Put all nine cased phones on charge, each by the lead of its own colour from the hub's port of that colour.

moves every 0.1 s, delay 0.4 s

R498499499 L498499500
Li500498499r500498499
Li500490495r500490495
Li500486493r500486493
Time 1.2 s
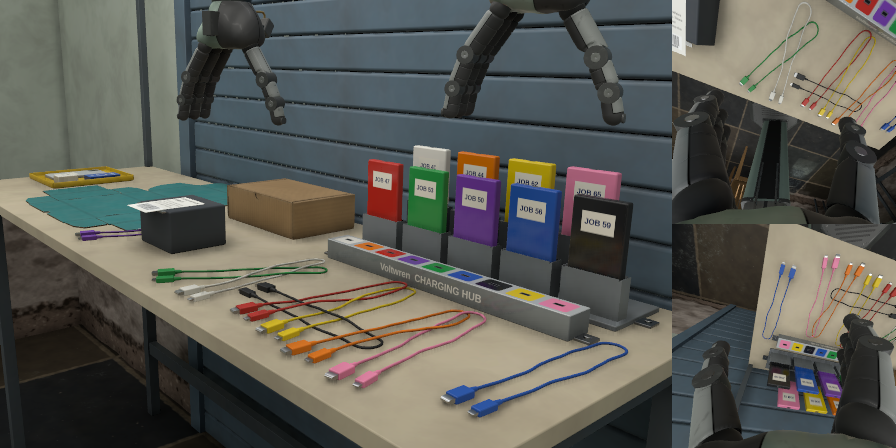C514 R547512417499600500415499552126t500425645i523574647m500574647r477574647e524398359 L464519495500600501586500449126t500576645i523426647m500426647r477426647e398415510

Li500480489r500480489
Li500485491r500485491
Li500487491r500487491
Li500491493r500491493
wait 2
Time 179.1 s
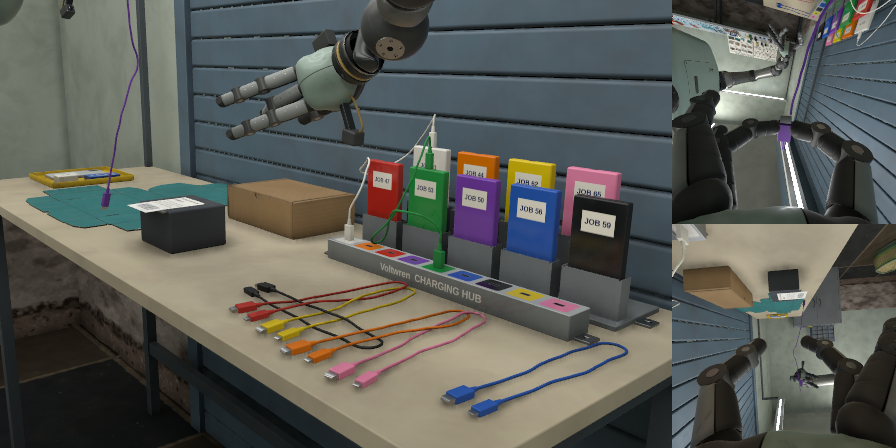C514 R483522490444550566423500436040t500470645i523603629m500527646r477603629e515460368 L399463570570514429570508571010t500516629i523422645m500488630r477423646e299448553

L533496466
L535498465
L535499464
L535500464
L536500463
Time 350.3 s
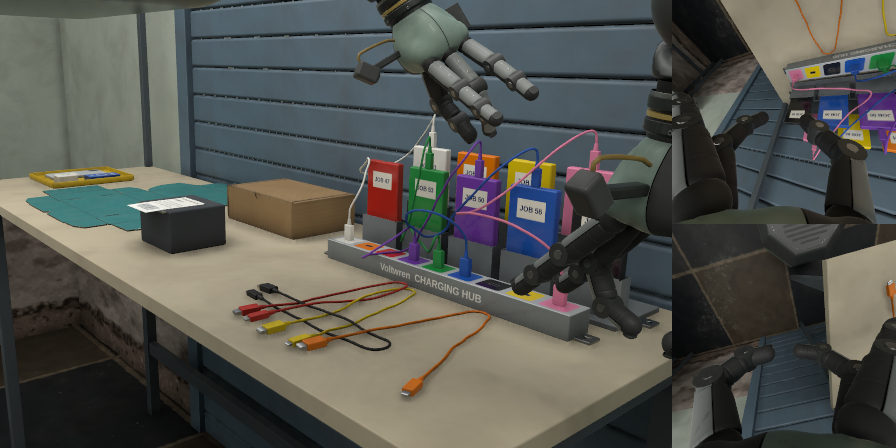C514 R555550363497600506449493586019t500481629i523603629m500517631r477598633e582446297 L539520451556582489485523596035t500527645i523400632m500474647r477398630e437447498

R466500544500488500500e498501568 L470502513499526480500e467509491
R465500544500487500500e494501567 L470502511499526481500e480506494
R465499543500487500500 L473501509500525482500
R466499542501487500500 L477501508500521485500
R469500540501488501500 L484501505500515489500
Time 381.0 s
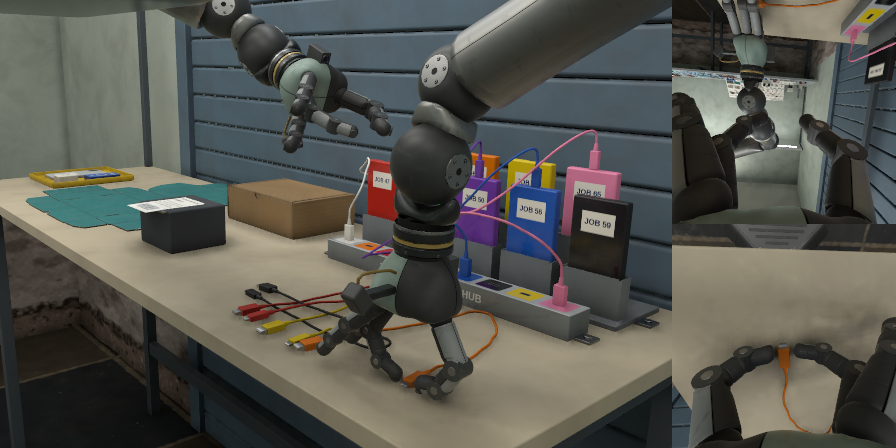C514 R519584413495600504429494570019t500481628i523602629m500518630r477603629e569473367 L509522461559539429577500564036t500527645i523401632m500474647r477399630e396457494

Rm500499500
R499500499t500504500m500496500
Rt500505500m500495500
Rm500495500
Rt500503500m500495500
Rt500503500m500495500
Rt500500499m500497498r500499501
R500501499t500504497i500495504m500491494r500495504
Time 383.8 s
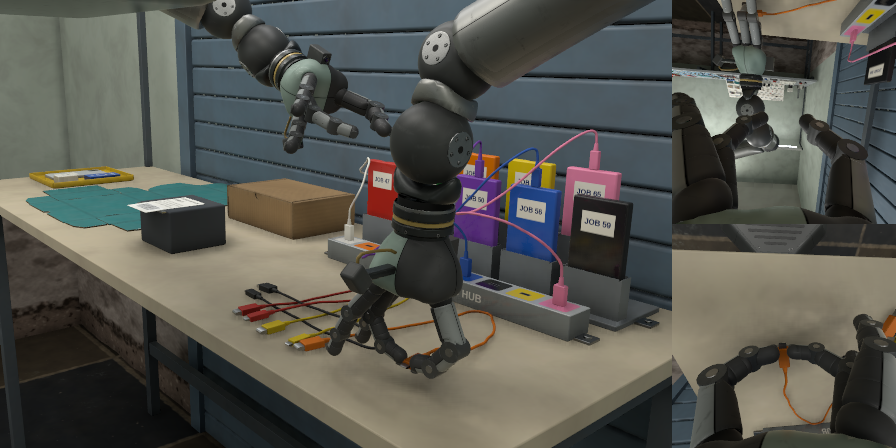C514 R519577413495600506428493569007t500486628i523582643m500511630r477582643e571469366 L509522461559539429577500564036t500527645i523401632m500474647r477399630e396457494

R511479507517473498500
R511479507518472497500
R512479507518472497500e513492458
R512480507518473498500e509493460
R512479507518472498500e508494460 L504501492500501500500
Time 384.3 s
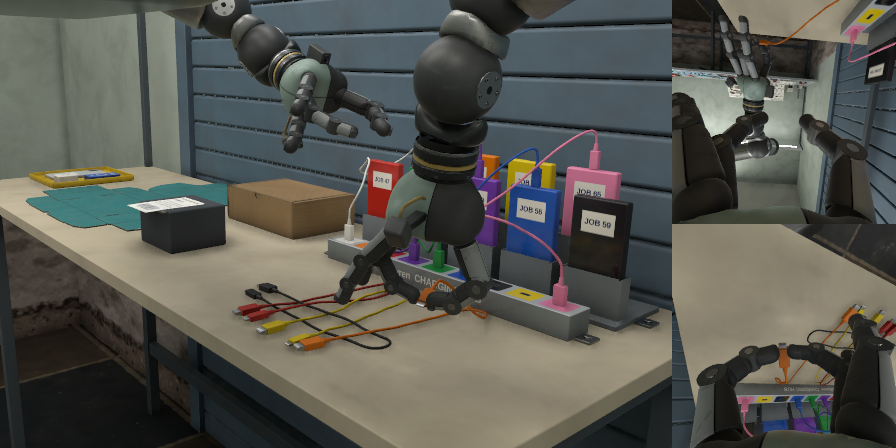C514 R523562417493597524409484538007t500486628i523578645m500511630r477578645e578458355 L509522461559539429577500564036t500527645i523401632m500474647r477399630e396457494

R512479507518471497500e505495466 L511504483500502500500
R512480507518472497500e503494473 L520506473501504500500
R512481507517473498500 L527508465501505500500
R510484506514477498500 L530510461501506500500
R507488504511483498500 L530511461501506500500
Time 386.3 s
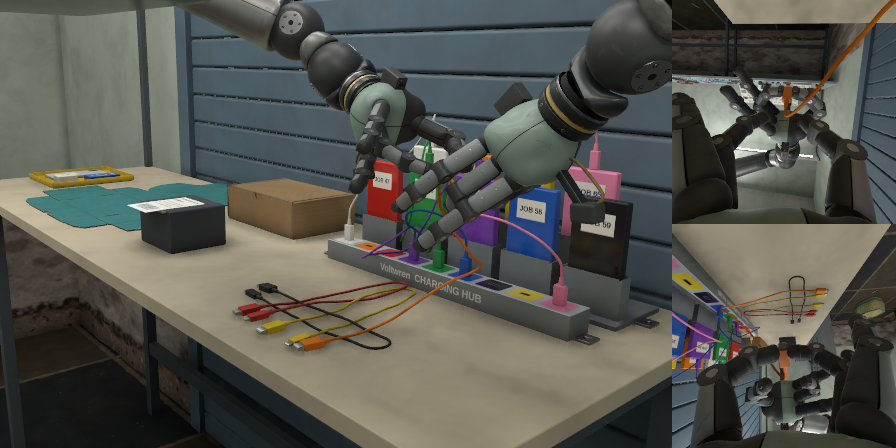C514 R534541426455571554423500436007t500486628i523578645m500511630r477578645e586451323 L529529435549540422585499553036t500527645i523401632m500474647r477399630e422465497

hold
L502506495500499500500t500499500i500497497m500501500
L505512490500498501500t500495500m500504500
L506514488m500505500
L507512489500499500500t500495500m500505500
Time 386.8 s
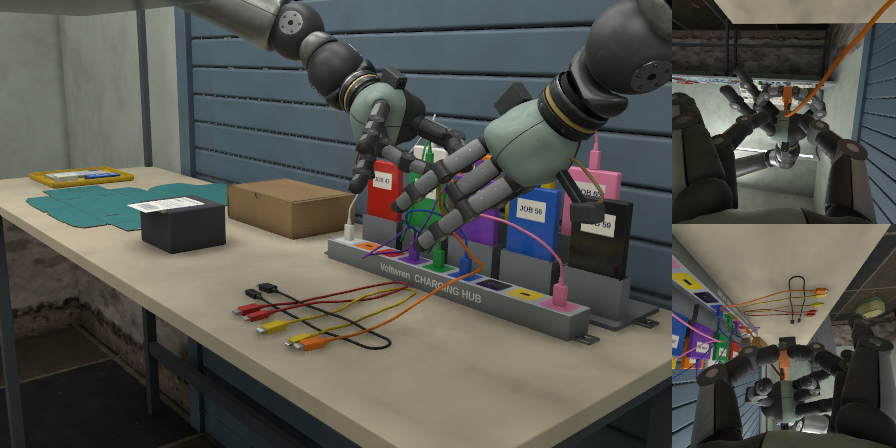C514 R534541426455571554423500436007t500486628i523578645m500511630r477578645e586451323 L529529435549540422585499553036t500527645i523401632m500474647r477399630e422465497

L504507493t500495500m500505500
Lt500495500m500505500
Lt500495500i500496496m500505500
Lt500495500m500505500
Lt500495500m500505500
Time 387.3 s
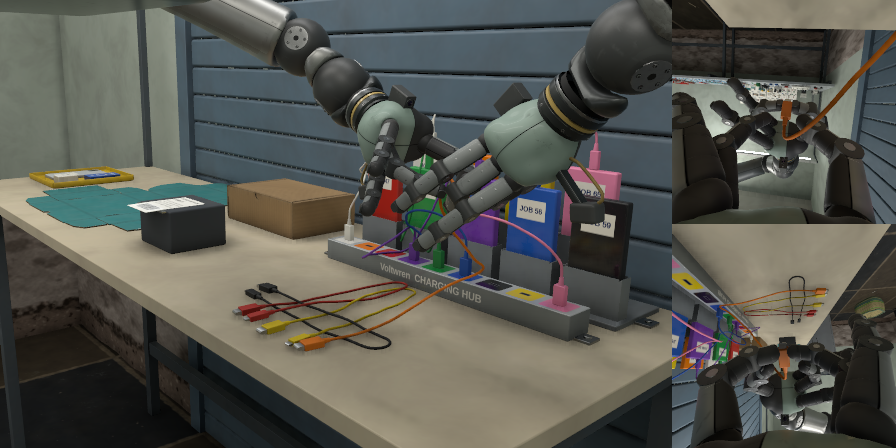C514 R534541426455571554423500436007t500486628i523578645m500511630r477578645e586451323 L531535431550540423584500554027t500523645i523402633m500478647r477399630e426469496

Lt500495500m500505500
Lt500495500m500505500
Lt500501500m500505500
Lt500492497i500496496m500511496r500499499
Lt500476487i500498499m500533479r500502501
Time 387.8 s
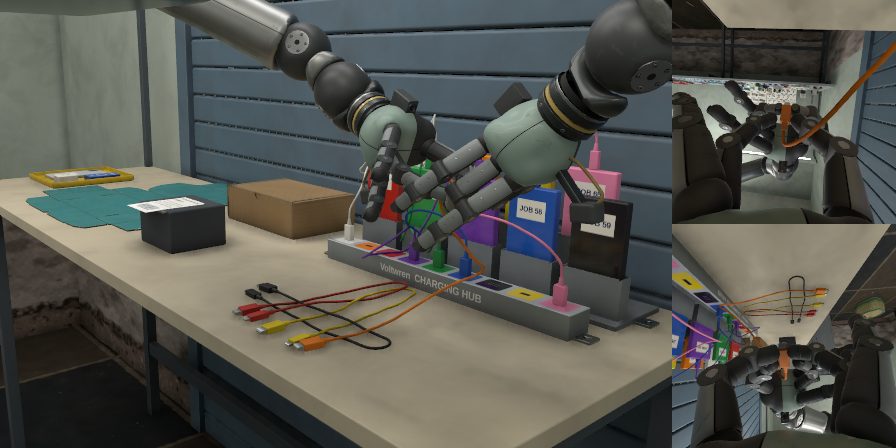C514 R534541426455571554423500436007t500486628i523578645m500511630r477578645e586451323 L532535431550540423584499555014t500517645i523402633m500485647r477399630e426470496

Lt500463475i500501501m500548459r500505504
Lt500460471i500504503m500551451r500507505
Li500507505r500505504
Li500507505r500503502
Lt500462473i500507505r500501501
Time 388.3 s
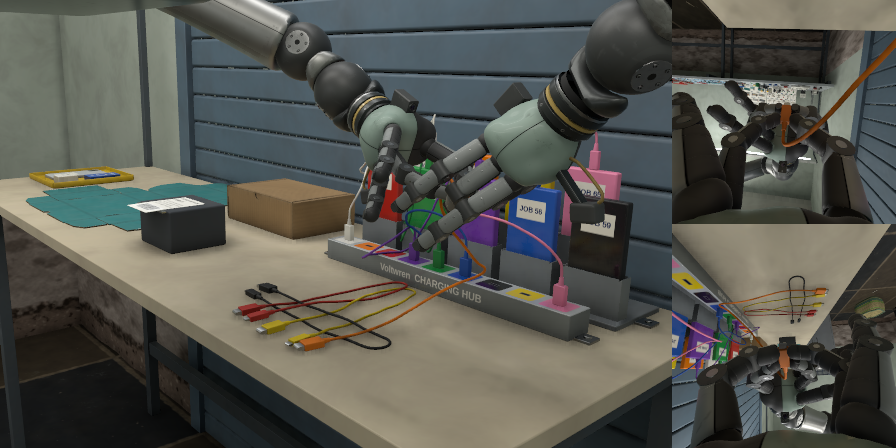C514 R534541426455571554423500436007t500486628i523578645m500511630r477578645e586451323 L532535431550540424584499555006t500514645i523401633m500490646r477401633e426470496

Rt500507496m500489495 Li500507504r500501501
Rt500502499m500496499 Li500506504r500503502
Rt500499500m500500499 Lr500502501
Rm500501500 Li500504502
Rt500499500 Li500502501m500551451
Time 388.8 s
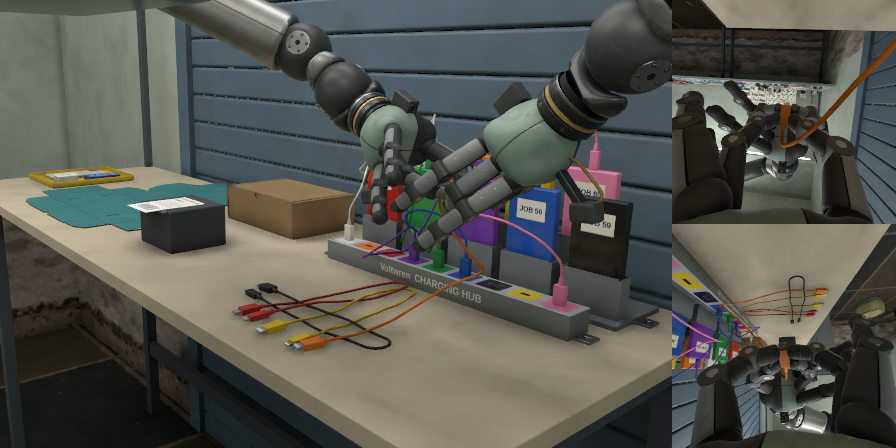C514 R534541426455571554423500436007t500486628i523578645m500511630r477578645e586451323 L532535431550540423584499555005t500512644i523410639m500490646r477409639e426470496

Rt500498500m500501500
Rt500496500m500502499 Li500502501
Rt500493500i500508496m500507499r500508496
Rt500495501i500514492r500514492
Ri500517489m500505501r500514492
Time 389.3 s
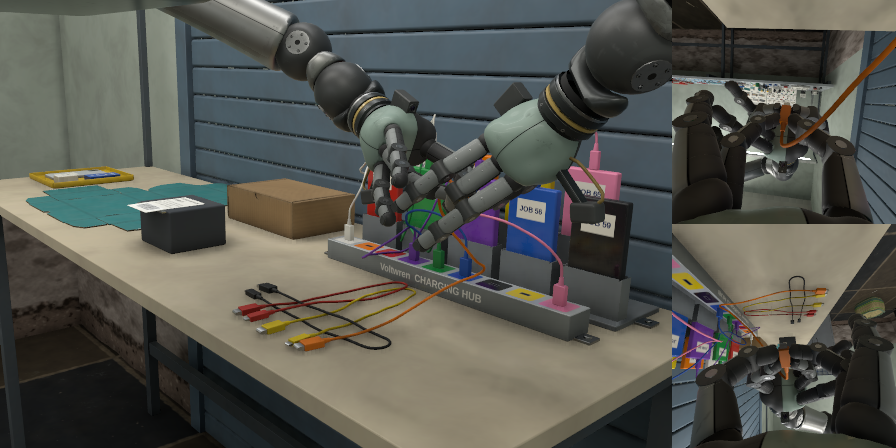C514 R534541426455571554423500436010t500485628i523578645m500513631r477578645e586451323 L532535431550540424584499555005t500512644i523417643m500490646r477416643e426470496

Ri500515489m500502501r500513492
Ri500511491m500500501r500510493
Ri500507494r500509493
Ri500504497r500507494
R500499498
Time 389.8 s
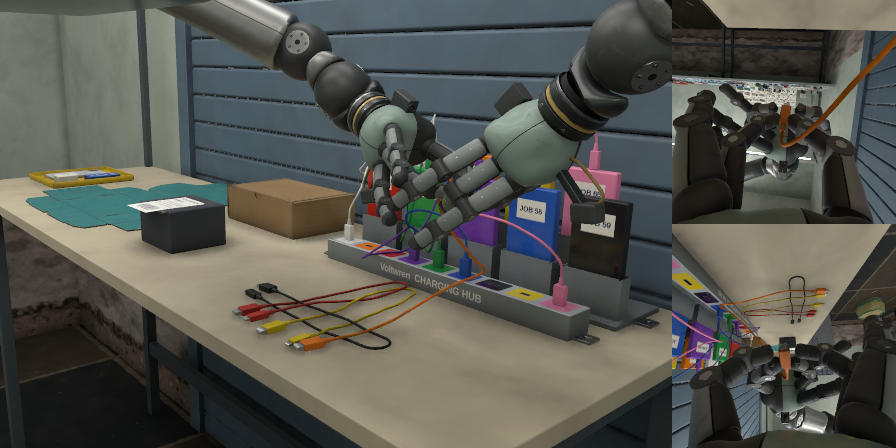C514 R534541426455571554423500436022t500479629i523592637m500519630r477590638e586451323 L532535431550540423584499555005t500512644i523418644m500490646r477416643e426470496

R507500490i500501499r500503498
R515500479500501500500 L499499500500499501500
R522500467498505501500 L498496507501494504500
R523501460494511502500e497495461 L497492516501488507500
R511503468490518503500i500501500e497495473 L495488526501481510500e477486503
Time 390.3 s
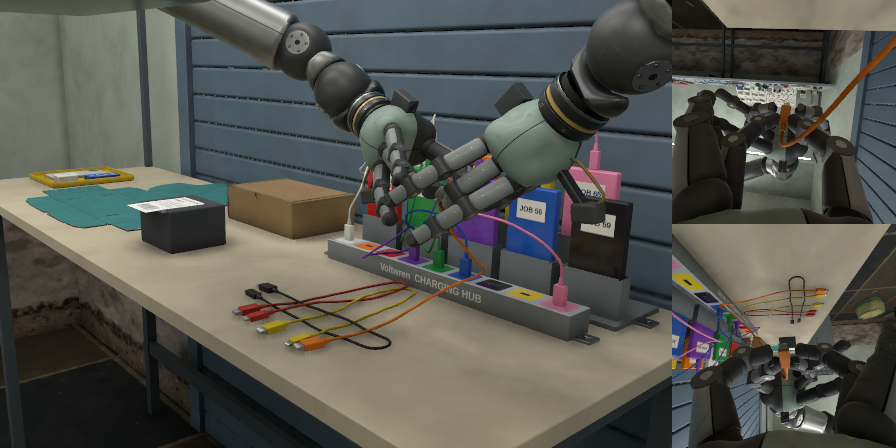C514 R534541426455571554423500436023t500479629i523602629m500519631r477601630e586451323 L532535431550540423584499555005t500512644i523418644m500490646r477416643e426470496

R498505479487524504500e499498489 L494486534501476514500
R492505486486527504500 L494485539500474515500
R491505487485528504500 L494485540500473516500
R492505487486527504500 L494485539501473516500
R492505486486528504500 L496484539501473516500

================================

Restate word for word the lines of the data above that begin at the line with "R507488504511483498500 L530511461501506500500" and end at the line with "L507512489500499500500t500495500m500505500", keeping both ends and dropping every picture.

R507488504511483498500 L530511461501506500500
Time 386.3 s
C514 R534541426455571554423500436007t500486628i523578645m500511630r477578645e586451323 L529529435549540422585499553036t500527645i523401632m500474647r477399630e422465497

hold
L502506495500499500500t500499500i500497497m500501500
L505512490500498501500t500495500m500504500
L506514488m500505500
L507512489500499500500t500495500m500505500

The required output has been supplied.